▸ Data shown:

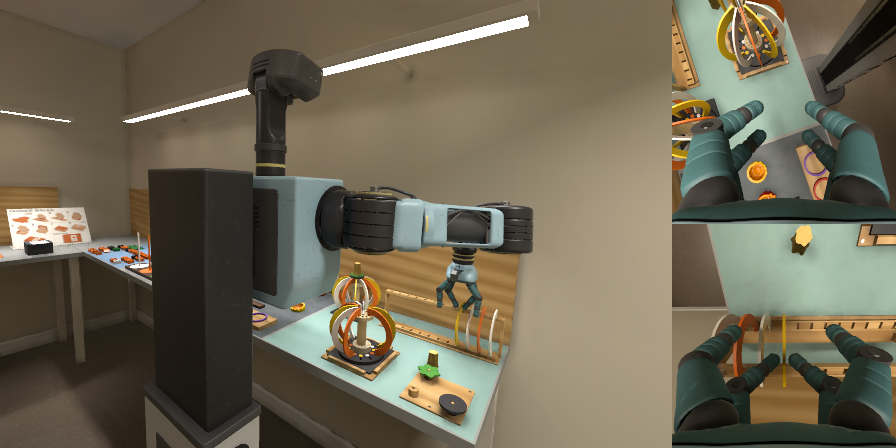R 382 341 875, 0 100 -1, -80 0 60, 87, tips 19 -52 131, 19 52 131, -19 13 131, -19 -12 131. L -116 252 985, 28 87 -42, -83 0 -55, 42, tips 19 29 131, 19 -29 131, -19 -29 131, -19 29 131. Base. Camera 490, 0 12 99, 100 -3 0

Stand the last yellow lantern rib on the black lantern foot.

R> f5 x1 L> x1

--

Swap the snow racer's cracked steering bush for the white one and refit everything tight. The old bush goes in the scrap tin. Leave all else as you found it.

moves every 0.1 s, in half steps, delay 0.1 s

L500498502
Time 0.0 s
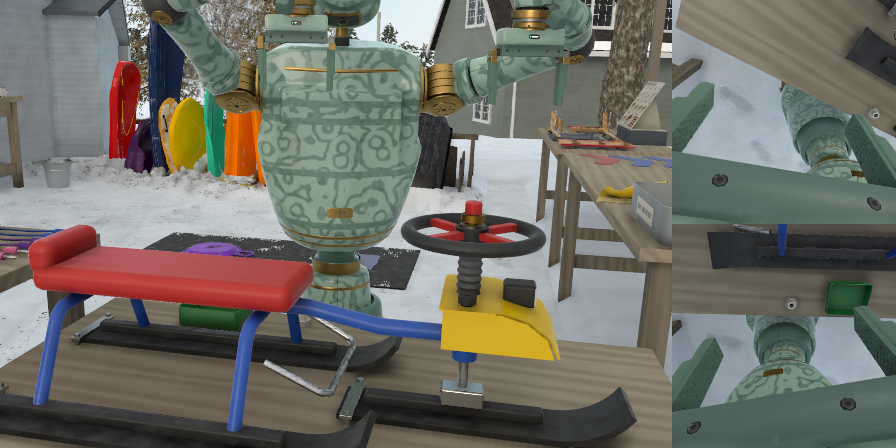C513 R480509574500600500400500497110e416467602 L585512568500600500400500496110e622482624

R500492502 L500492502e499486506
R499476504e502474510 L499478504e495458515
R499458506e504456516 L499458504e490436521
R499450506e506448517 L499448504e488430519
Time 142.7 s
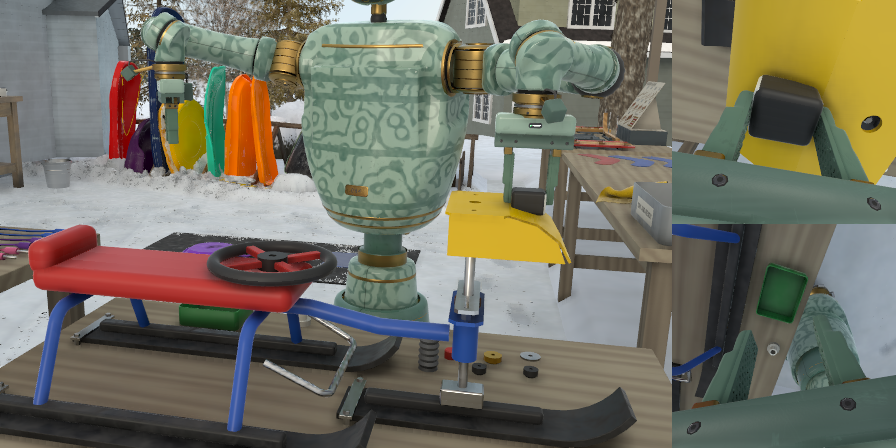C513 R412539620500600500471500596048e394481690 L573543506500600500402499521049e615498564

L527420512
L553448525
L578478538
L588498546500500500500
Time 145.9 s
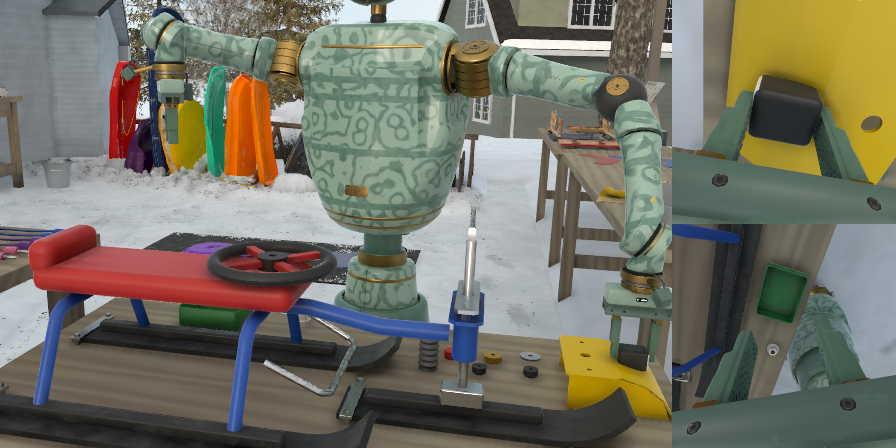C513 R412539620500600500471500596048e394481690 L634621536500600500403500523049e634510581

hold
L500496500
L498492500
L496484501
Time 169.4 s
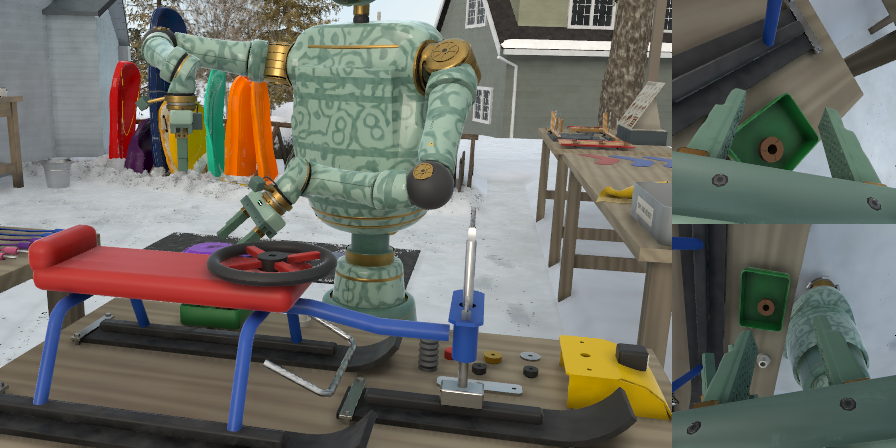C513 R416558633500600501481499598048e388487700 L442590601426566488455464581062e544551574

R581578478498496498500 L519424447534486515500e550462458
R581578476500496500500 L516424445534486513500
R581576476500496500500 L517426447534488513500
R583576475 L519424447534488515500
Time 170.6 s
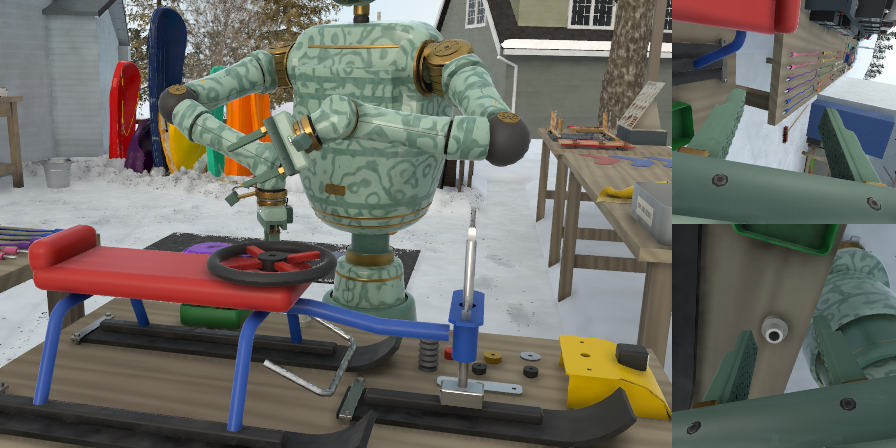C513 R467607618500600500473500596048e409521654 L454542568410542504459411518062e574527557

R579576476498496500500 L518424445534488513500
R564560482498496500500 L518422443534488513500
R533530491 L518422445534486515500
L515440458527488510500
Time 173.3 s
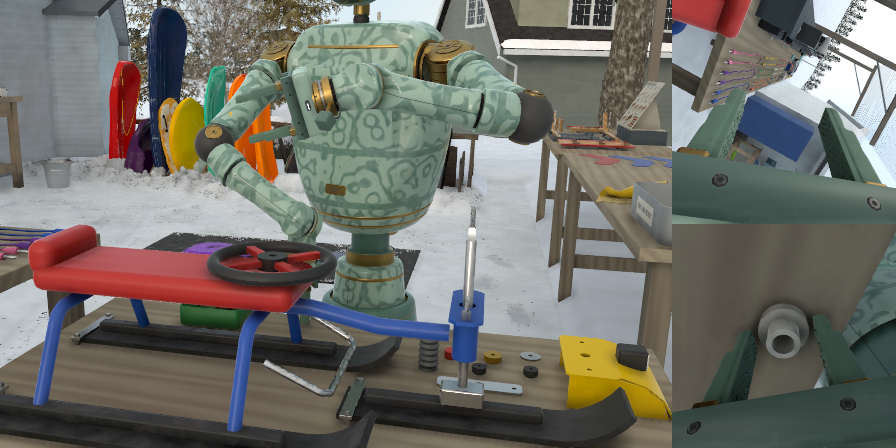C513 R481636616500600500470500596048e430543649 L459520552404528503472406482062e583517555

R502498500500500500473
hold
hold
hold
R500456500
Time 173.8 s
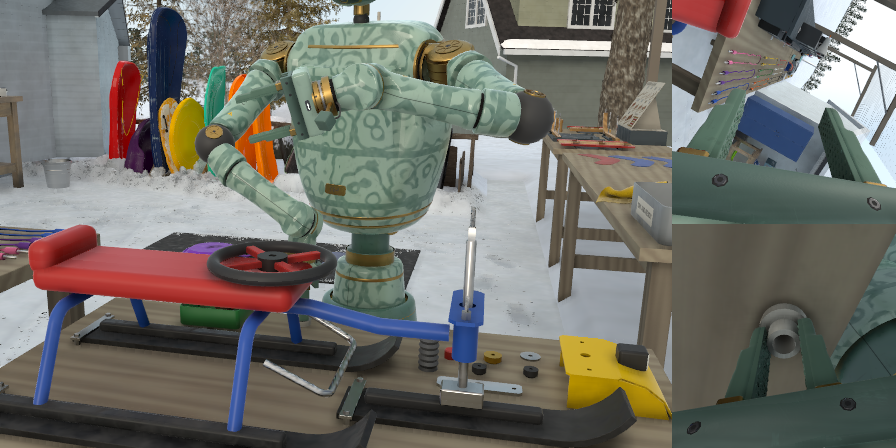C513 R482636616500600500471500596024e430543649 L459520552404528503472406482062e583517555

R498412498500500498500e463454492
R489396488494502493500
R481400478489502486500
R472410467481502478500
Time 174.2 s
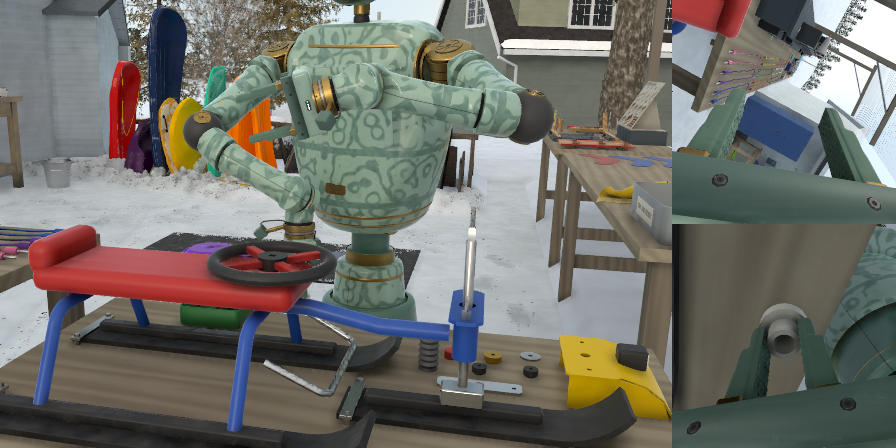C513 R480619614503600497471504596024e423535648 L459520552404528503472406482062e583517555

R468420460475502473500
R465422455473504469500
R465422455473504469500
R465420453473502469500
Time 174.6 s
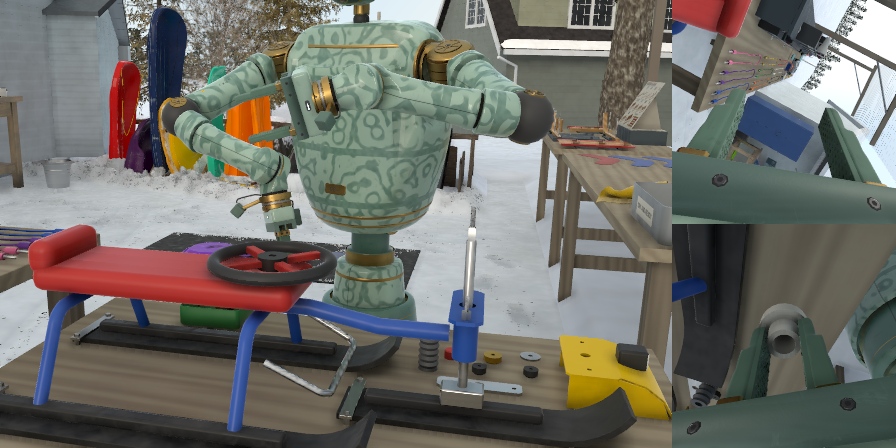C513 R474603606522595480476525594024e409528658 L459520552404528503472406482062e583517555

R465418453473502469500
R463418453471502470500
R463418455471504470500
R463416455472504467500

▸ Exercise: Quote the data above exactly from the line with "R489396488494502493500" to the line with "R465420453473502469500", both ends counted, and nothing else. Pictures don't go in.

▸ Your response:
R489396488494502493500
R481400478489502486500
R472410467481502478500
Time 174.2 s
C513 R480619614503600497471504596024e423535648 L459520552404528503472406482062e583517555

R468420460475502473500
R465422455473504469500
R465422455473504469500
R465420453473502469500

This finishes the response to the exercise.